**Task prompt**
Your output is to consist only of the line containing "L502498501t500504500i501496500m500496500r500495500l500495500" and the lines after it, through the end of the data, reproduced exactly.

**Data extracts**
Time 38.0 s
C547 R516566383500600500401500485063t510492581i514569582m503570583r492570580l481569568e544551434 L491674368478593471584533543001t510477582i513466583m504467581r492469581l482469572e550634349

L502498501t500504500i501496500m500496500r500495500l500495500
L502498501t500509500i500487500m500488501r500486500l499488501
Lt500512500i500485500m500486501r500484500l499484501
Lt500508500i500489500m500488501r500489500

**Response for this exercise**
L502498501t500504500i501496500m500496500r500495500l500495500
L502498501t500509500i500487500m500488501r500486500l499488501
Lt500512500i500485500m500486501r500484500l499484501
Lt500508500i500489500m500488501r500489500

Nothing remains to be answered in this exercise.